Asynchronous ops allow other ops to execute while the asynchronous op waits. Unlike synchronous ops, an asynchronous op does not block other ops as it waits.

The content on this page assumes familiarity with the high-level process for adding custom ops to TensorFlow. For additional context, read the OSS guide on creating custom ops.

Background information on asynchronous ops

Asynchronous ops are recommended for cases where the number of ops that may be waiting at a given time is significantly larger than the desired number of threads. In general, you should use asynchronous ops for most cases where an op waits, though for specific cases (e.g. short waits) the overhead and complexity of an asynchronous op may outweigh the benefits.

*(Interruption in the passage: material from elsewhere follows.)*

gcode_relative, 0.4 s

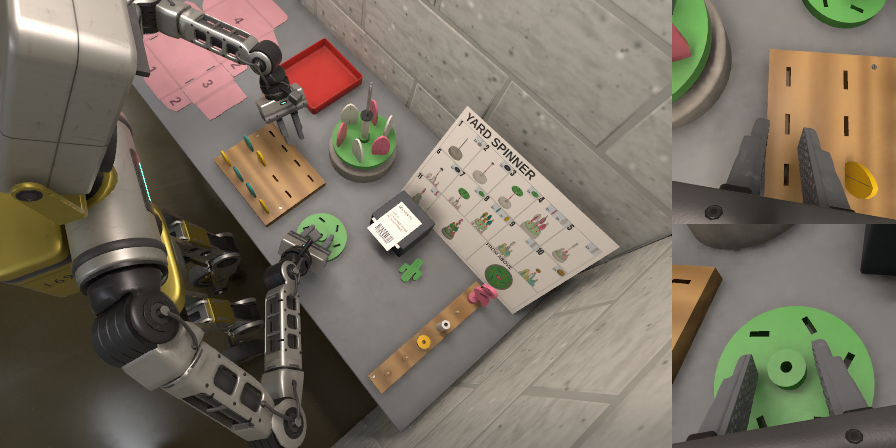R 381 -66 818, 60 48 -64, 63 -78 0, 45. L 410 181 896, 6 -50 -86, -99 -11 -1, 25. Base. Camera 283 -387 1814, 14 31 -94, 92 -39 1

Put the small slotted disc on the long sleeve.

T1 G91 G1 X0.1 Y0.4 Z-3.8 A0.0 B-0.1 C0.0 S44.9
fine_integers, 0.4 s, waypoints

You can also use event and queuing based techniques, rather than using threads. For cases where the op interfaces to something that already uses a callback, an asynchronous op implementation is more straightforward than the alternatives.

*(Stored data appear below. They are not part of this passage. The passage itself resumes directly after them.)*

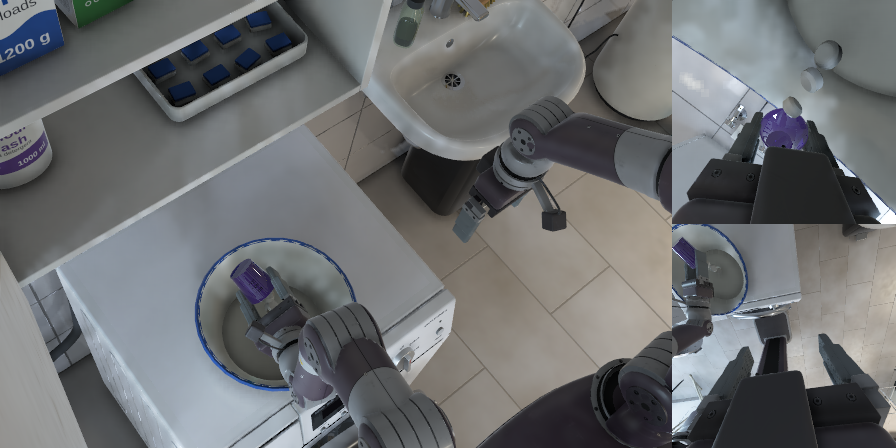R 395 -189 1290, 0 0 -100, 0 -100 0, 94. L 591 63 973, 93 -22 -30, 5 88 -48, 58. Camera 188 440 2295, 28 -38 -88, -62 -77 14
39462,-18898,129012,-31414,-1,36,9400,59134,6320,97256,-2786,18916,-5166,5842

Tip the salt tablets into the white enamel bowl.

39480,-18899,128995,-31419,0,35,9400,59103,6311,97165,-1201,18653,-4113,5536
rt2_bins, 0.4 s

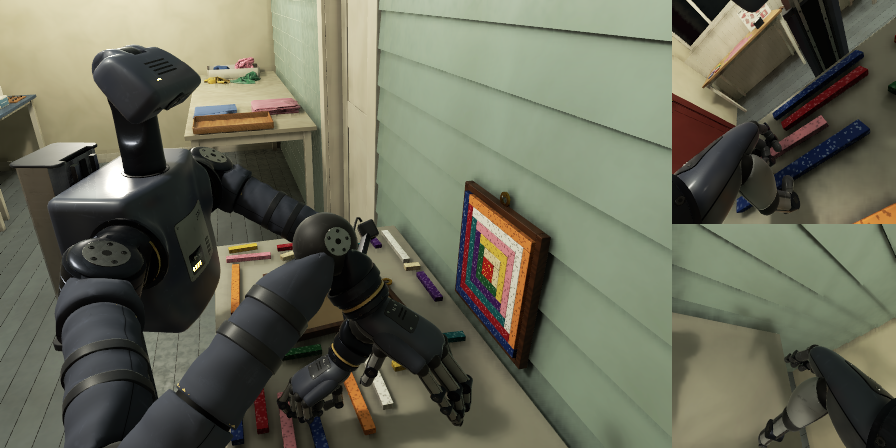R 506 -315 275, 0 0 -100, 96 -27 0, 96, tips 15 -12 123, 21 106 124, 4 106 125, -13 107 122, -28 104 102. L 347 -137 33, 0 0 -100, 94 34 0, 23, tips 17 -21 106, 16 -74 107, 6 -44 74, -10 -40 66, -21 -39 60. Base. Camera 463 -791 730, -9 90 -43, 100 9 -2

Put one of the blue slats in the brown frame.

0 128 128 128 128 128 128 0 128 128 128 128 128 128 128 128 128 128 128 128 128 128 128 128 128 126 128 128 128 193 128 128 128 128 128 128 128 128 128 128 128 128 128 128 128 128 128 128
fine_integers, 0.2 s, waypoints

Asynchronous ops are derived from AsyncOpKernel and use the ComputeAsync() method to override the default Compute() method used by synchronous ops (OpKernel).

An op can delegate the task of producing a result to another function, method, or closure using ComputeAsync(). The op can then return before all the work has completed. For example, the op can schedule a closure to run in another thread and then return immediately.

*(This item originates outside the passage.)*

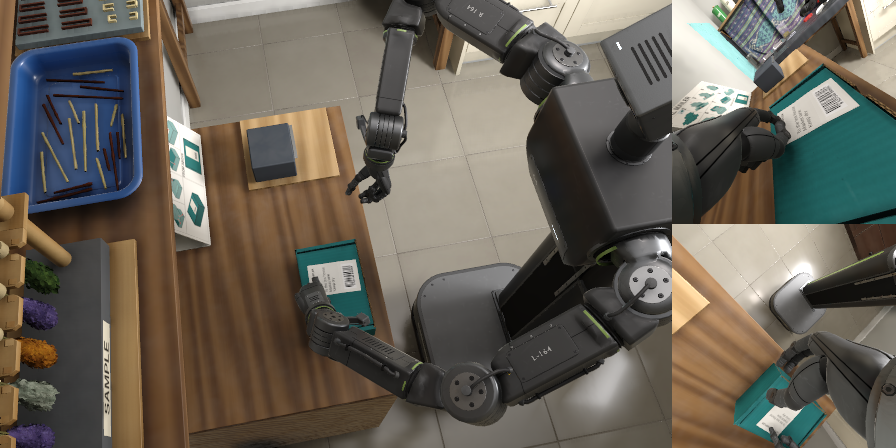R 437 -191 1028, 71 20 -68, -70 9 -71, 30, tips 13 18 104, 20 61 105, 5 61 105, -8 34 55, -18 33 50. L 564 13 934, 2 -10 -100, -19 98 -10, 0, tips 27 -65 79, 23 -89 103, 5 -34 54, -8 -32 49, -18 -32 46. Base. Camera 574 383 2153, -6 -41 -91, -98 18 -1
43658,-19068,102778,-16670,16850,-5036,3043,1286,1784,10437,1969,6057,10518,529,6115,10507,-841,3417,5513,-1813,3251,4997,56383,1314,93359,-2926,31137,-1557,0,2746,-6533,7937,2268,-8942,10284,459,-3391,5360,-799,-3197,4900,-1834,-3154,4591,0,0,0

The `done` callback function

The ComputeAsync() method contains a done parameter, which is passed to other functions as a callback function. Once the other function sets the output or completes the work, it calls done to notify that the op has finished.

The done function must be called exactly once in every execution path. Any paths in ComputeAsync() that return early, whether due to error handling or cases where results are produced quickly, must call done. Similarly, if the function that receives the done callback has any execution paths that return early, the function must call done in these paths in addition to calling done before it returns normally.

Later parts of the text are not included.